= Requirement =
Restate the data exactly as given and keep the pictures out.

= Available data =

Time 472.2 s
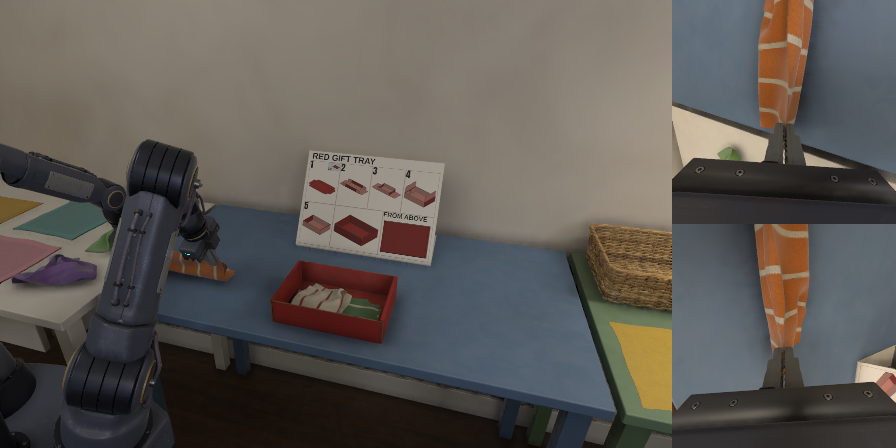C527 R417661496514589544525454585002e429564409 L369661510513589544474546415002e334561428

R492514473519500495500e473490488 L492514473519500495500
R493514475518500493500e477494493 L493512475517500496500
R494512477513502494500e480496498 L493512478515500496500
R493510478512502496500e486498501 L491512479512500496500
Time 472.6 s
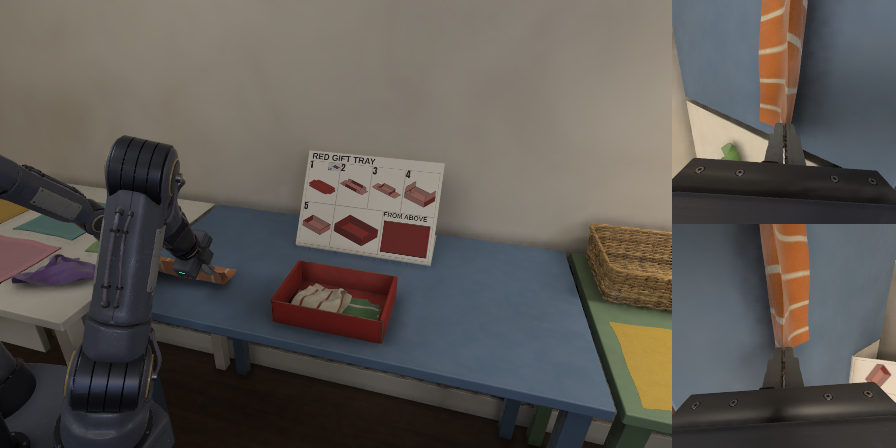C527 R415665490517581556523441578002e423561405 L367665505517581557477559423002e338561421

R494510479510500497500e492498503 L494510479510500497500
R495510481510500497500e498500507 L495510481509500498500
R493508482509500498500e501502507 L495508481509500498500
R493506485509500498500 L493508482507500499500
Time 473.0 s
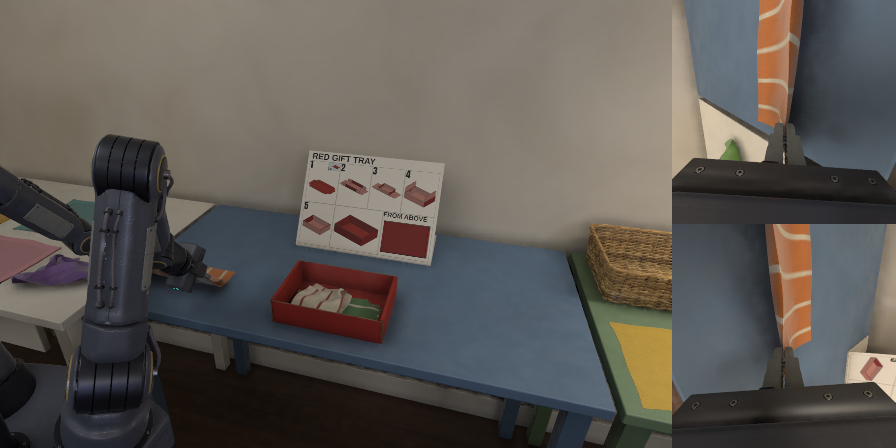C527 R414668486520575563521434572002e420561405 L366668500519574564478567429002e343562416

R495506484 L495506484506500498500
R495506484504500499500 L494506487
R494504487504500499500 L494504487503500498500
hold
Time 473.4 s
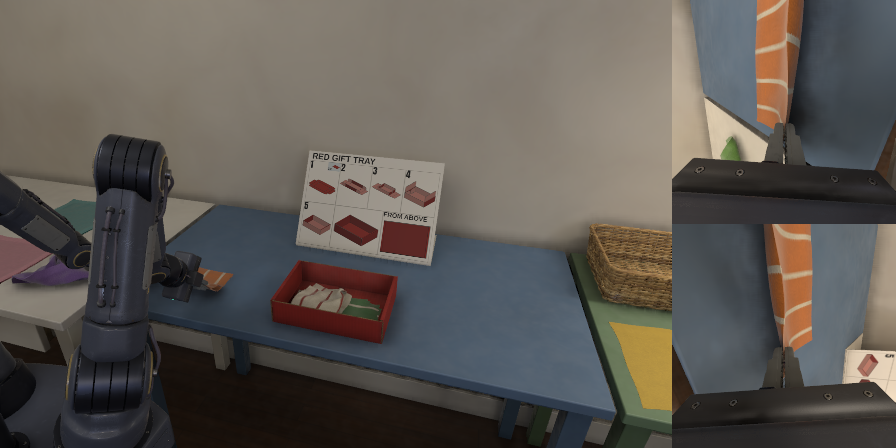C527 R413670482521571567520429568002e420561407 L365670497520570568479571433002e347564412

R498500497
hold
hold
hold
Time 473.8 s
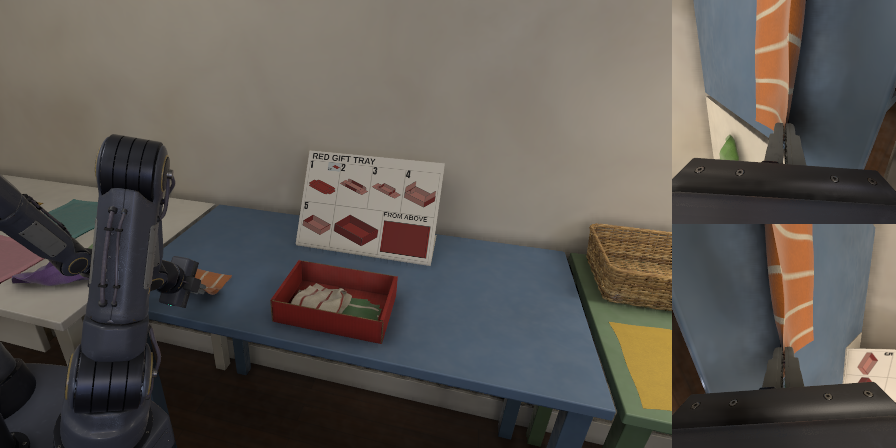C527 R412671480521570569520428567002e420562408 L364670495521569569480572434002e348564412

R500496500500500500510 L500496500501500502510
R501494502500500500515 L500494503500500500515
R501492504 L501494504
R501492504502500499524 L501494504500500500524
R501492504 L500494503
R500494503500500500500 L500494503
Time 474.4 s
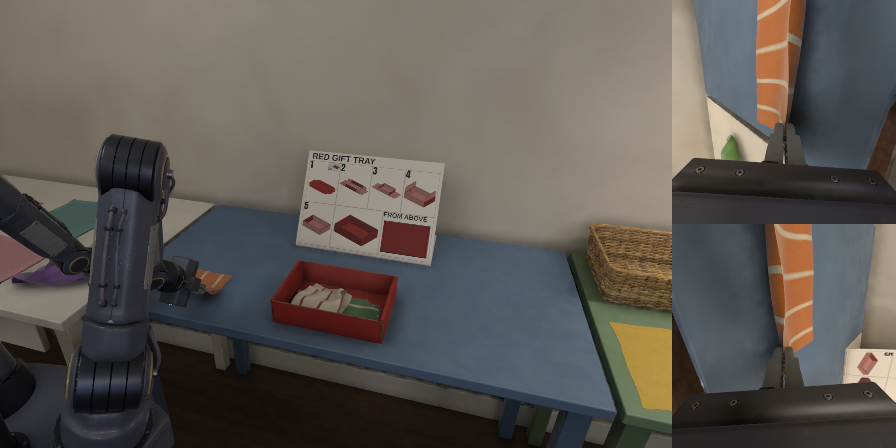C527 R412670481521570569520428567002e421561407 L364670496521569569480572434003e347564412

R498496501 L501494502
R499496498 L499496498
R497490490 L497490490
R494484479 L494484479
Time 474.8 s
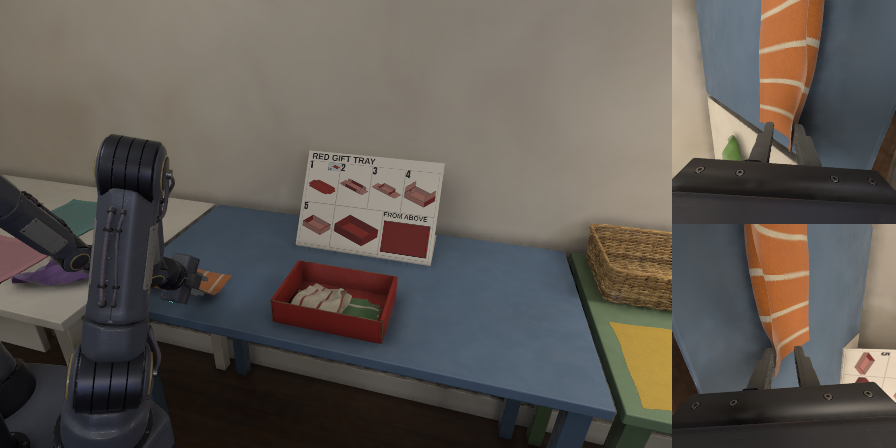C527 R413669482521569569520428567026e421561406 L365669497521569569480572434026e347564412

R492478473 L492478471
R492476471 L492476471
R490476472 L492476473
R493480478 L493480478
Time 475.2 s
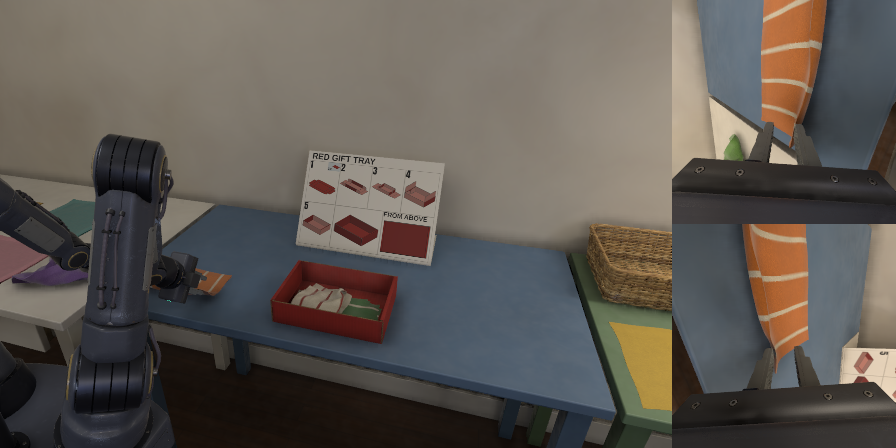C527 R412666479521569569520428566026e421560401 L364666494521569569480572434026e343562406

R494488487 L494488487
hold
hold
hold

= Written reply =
Time 472.2 s
C527 R417661496514589544525454585002e429564409 L369661510513589544474546415002e334561428

R492514473519500495500e473490488 L492514473519500495500
R493514475518500493500e477494493 L493512475517500496500
R494512477513502494500e480496498 L493512478515500496500
R493510478512502496500e486498501 L491512479512500496500
Time 472.6 s
C527 R415665490517581556523441578002e423561405 L367665505517581557477559423002e338561421

R494510479510500497500e492498503 L494510479510500497500
R495510481510500497500e498500507 L495510481509500498500
R493508482509500498500e501502507 L495508481509500498500
R493506485509500498500 L493508482507500499500
Time 473.0 s
C527 R414668486520575563521434572002e420561405 L366668500519574564478567429002e343562416

R495506484 L495506484506500498500
R495506484504500499500 L494506487
R494504487504500499500 L494504487503500498500
hold
Time 473.4 s
C527 R413670482521571567520429568002e420561407 L365670497520570568479571433002e347564412

R498500497
hold
hold
hold
Time 473.8 s
C527 R412671480521570569520428567002e420562408 L364670495521569569480572434002e348564412

R500496500500500500510 L500496500501500502510
R501494502500500500515 L500494503500500500515
R501492504 L501494504
R501492504502500499524 L501494504500500500524
R501492504 L500494503
R500494503500500500500 L500494503
Time 474.4 s
C527 R412670481521570569520428567002e421561407 L364670496521569569480572434003e347564412

R498496501 L501494502
R499496498 L499496498
R497490490 L497490490
R494484479 L494484479
Time 474.8 s
C527 R413669482521569569520428567026e421561406 L365669497521569569480572434026e347564412

R492478473 L492478471
R492476471 L492476471
R490476472 L492476473
R493480478 L493480478
Time 475.2 s
C527 R412666479521569569520428566026e421560401 L364666494521569569480572434026e343562406

R494488487 L494488487
hold
hold
hold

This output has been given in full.